Figure 5. MitoPLD is required for nuage localization

A. Mislocalization of the pi-body components in MitoPLD-/- testes. Prospermatogonia from E16.5 testes were immunostained with MILI or TDRD1 antibodies in the presence of 0.1 % Triton X-100. B. Mislocalization of the piP-body components in MitoPLD-/- testes. Prospermatogonia from E16.5 testes were immunostained with MIWI2 or DDX6 antibodies in the absence of the detergent. C. Colocalization of MILI and MIWI2 in MitoPLD-/- testes. Prospermatogonia from E16.5 testes were double stained in the absence of detergent. The difference in MILI staining pattern between (A) and (C) (doughnut-shaped staining and crescent-like staining) results from the presence or absence of Triton X-100. D. MILI and TDRD1 are mislocalized around the centrosome in MitoPLD-/- testes. Prospermatogonia from E16.5 testes were double-stained with gamma-tubulin, a marker for the centrosome, and MILI (left) or TDRD1 (right) anitibodies. E. Mislocalization of nuage components in MitoPLD and Mvh mutants. Immunostaining of MILI and TDRD1 show crescent-like staining in MitoPLD-/- testes at E16.5. F. Immunostaining patterns of TDRD1 and gamma-tubulin are essentially the same in Mvh mutant and MitoPLD mutant prospermatogonia at E16.5.

Figure 6. MitoPLD is required for mitochondrial localization

A. Mitochondria are mislocalized around the centrosome and colocalize with TDRD1 in MitoPLD-/- testes. Prospermatogonia from E16.5 testes were double-stained with MitoTracker and TDRD1 antibody.
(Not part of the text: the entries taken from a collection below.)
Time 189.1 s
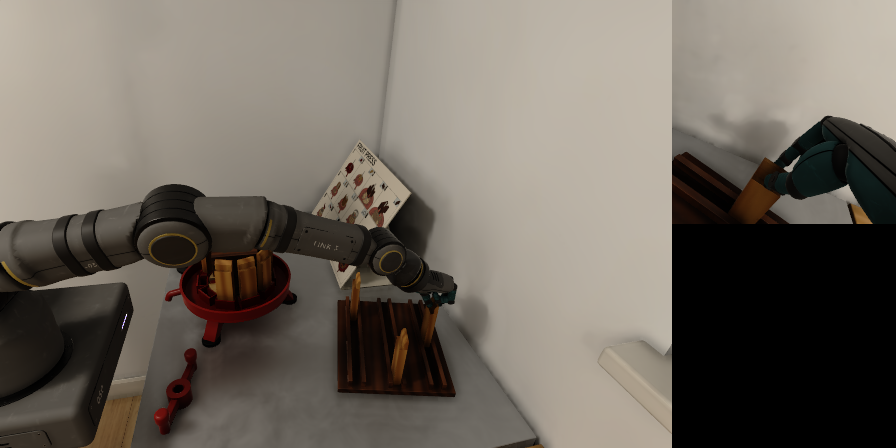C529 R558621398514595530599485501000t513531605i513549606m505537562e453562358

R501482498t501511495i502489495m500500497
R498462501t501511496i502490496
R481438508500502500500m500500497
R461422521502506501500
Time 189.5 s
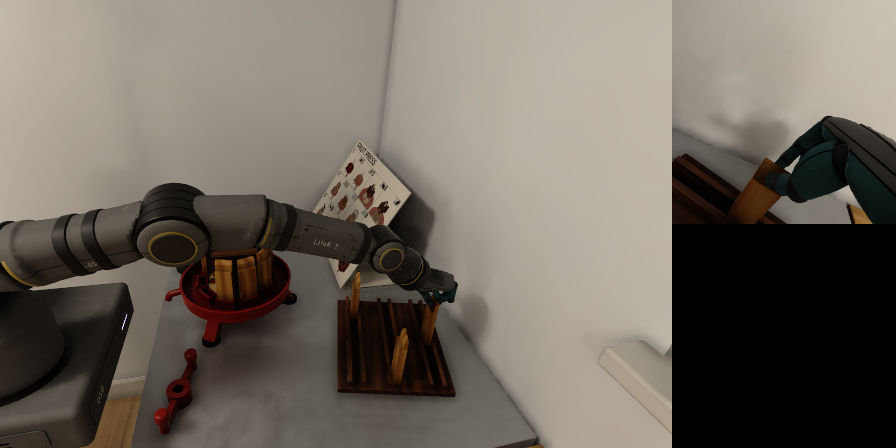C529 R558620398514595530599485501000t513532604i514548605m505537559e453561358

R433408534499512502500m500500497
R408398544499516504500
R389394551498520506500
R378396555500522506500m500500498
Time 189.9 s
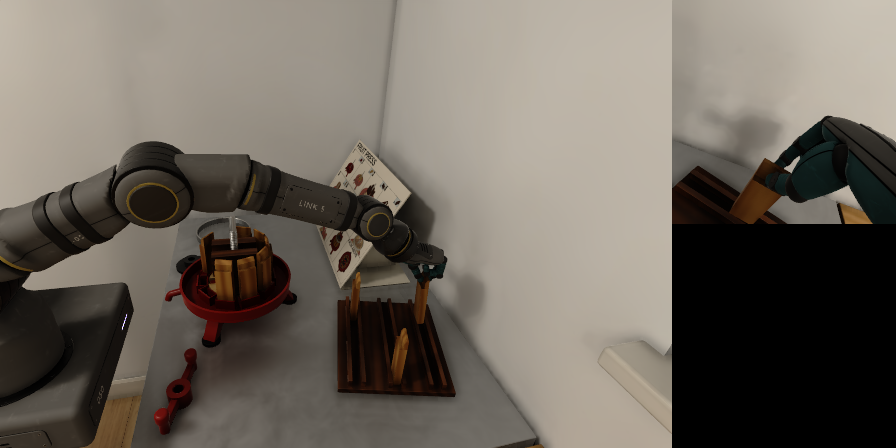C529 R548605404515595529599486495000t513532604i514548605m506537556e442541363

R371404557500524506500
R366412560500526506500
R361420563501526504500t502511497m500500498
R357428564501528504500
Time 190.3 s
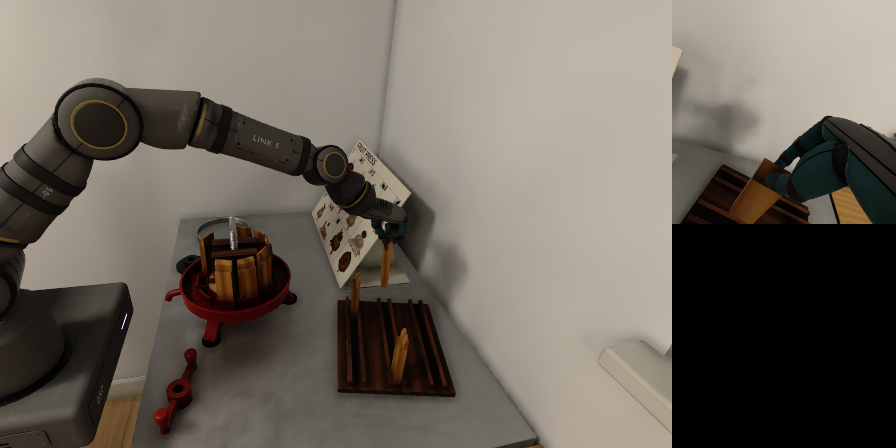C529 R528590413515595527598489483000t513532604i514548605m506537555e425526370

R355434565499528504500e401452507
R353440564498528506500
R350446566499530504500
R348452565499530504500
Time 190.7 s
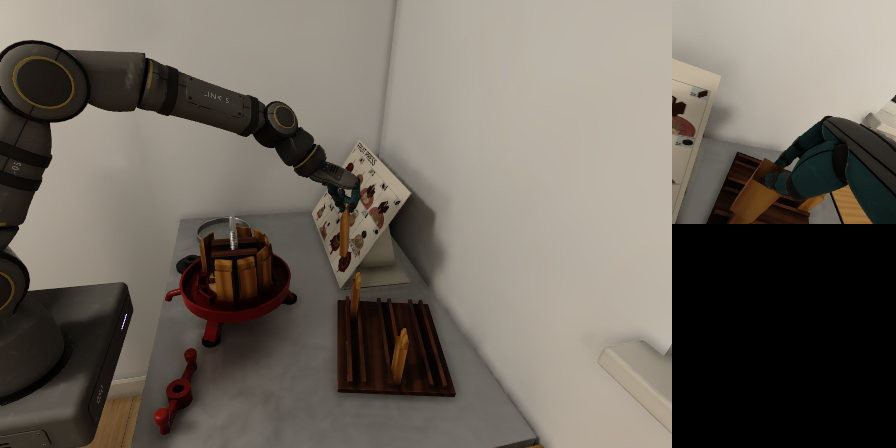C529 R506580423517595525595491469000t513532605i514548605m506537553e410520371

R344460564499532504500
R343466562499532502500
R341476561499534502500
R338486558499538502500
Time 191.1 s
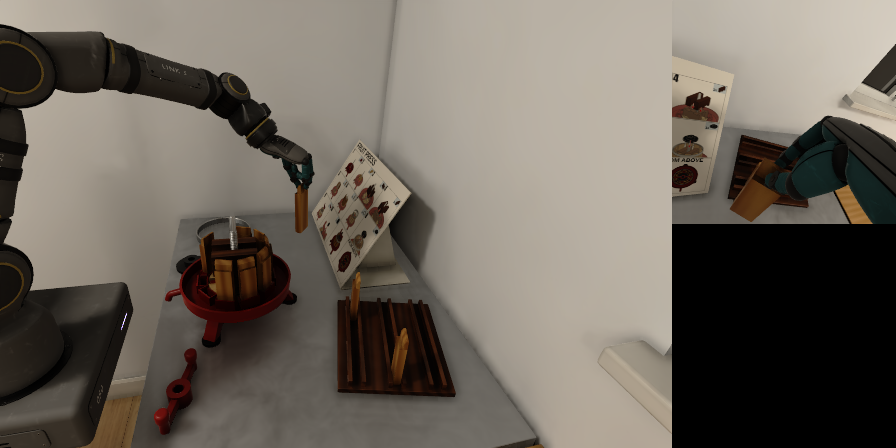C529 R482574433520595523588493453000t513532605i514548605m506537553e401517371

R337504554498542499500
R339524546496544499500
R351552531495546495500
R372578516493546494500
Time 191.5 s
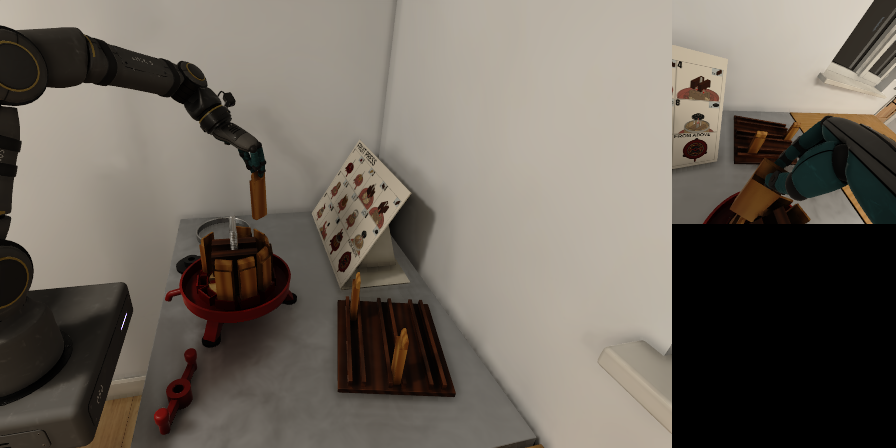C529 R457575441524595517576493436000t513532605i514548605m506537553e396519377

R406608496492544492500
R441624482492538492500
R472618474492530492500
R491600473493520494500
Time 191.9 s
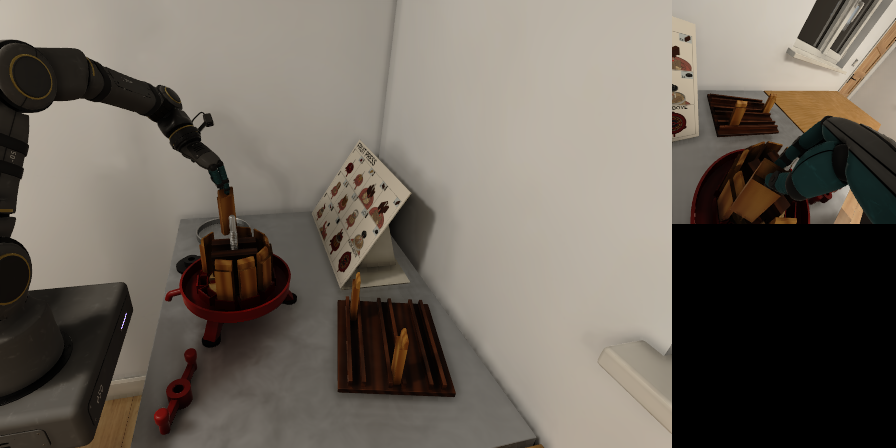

B. Conglomeration of mitochondria around the nucleus and dininished pi-body formation in MitoPLD-/- prospermatogonia observed by electron microscopy. Sections from E16.5 testes were studied. Mitochondria are indicated by arrows and pi-bodies in the control testes are indicated by arrowheads. Nuclei are marked “N” in the left and middle panels.